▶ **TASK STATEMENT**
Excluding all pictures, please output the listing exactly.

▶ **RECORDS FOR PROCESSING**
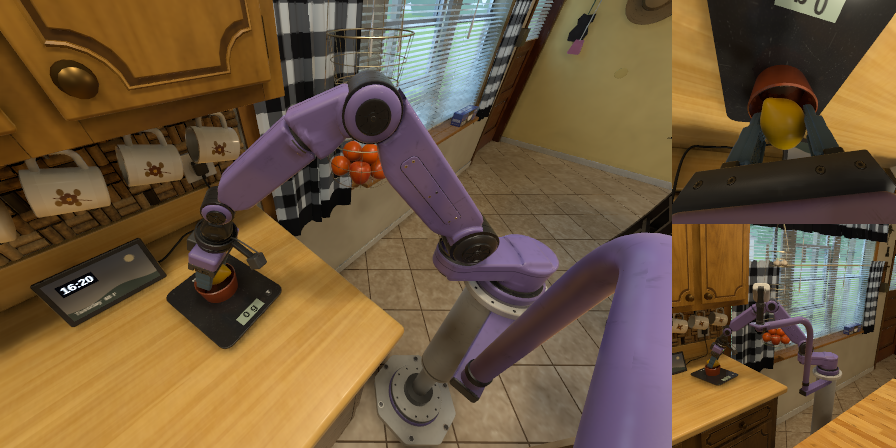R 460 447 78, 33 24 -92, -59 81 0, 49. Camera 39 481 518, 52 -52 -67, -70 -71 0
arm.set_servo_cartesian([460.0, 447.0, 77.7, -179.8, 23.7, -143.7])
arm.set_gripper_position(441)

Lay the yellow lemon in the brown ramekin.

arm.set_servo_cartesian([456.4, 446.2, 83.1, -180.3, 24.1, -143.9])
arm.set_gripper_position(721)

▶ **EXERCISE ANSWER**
R 460 447 78, 33 24 -92, -59 81 0, 49. Camera 39 481 518, 52 -52 -67, -70 -71 0
arm.set_servo_cartesian([460.0, 447.0, 77.7, -179.8, 23.7, -143.7])
arm.set_gripper_position(441)

Lay the yellow lemon in the brown ramekin.

arm.set_servo_cartesian([456.4, 446.2, 83.1, -180.3, 24.1, -143.9])
arm.set_gripper_position(721)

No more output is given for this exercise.